19 October 2014, Writing Ideas - New Novel, part 192, Documents Legal-Historical Method and Other's Conversation, Methods of Revelation How to Develop Storyline, Rising Action
Announcement: My editor sent a round of emails last night concerning the back cover materials. That included the book teaser and the author bio. They looked good. They also sent the covers for the individual novels. I'll put up the covers when I can. The proposed 3 in1 cover and info can be found at www.ancientlight.com. I'll keep you updated. I should have three new books out soon.
Introduction: I wrote the novel Aksinya: Enchantment and the Daemon. This was my 21st novel and through this blog, I gave you the entire novel in installments that included commentary on the writing. In the commentary, in addition to other general information on writing, I explained, how the novel was constructed, the metaphors and symbols in it, the writing techniques and tricks I used, and the way I built the scenes. You can look back through this blog and read the entire novel beginning with http://www.pilotlion.blogspot.com/2010/10/new-novel-part-3-girl-and-demon.html.

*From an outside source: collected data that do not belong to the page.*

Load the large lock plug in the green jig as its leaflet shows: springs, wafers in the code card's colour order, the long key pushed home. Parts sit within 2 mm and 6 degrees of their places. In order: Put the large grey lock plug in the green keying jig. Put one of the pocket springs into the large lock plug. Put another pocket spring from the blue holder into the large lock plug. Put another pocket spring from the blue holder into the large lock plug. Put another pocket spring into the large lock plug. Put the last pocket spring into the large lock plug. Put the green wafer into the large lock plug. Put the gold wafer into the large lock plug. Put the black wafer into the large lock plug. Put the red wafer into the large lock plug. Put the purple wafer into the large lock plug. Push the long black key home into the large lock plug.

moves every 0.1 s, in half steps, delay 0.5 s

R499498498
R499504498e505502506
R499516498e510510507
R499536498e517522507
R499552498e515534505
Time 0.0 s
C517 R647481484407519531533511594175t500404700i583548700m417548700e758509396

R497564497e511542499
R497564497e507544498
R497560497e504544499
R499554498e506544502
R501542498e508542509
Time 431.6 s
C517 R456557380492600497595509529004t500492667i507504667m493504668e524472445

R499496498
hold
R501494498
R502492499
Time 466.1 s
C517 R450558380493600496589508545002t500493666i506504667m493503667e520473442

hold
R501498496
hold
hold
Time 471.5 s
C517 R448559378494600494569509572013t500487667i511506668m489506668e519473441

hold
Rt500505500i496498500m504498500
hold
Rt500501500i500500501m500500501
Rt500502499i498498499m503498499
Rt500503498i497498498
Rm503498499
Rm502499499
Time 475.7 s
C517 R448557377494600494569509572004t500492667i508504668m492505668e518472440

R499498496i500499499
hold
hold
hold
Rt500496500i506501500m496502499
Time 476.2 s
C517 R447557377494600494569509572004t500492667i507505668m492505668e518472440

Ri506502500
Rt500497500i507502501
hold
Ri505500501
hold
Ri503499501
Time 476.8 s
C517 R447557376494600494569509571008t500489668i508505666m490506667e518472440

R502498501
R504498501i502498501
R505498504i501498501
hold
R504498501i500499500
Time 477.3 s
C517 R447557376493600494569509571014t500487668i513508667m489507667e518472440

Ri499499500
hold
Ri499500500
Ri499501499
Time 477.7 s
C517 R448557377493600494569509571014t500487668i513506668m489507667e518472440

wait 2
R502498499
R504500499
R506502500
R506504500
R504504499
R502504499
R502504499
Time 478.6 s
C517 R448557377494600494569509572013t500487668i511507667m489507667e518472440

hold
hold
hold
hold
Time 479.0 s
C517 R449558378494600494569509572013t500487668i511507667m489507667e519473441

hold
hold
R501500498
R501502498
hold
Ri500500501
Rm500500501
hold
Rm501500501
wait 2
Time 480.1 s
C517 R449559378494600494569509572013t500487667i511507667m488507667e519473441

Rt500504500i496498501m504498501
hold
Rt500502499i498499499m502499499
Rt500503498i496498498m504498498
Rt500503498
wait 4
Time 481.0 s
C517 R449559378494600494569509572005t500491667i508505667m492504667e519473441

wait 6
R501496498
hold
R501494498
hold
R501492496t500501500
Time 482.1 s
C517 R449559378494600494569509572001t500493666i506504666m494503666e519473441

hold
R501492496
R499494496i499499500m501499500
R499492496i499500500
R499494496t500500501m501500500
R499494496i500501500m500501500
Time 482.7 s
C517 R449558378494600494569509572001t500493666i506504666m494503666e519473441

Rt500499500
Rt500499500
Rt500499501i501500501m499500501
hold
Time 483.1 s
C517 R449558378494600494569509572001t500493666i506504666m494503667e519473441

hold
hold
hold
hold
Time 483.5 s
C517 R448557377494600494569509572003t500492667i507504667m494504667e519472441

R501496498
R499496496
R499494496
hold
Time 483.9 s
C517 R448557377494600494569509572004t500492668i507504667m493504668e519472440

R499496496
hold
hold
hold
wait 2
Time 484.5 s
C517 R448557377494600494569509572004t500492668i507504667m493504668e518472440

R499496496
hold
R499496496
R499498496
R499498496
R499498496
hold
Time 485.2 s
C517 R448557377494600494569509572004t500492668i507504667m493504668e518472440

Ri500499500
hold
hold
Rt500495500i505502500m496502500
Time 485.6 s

I'm using this novel as an example of how I produce, market, and eventually (we hope) get a novel published. I'll keep you informed along the way.
The four plus one basic rules I employ when writing:
1. Don't confuse your readers.
2. Entertain your readers.
3. Ground your readers in the writing.
4. Don't show (or tell) everything.
5. Immerse yourself in the world of your writing.
All novels have five discrete parts:
1. The initial scene (the beginning)
2. The rising action
3. The climax
4. The falling action
5. The dénouement
The theme statement of my newest novel, Valeska, is this: An agent of the organization becomes involved with a vampire girl during a mission, she becomes dependent on the agent, and she is redeemed.
Here is my proposed cover for Valeska:
The purpose of a novel is to reveal the protagonist and usually the protagonist's helper, the author needs to place them in circumstance that allows them to reveal themselves. The means can be conversation, exploration, discovery, other's conversation, confession, accidental discovery.
There are three ways to know truth: the scientific method, the historical-witness method, and logic. Did you notice that though I started with the most direct evidence: photos, videos, and recordings, it became very clear very quickly that without context, they weren't worth much. The context for all of this evidence is written. You can guess then that the most important evidence is written documentation. In general, the evidence is just called documents. Documents give context and record details. Documents are relatively difficult to fake--although they can be faked. Documents can be used to demonstrate the evidentiary tests that are used for all evidence. I'll get to that tomorrow.
Remember, we look at evidence in terms of primacy of witness. A document can be a primary, a secondary, a tertiary, and I add in the quatriary source. If you have an eyewitness account of anything in history, that is primary. If it is from an eyewitness, but by another source, it is secondary (the report of an eyewitness). If it is anything else in history, it is tertiary--a history book is a tertiary witness and worthless for historical evidence. Quatriary means fiction or opinion--about the same thing in terms of history. As an historical fiction author, I'd like to point out, that although a tertiary witness is not good for historical research, a well researched historical fiction or history book can provide excellent information in a palatable format. That's one of the reasons I write historical fiction--to make history entertaining to my readers. I just don't want anyone to get the wrong idea about the value of a tertiary witness.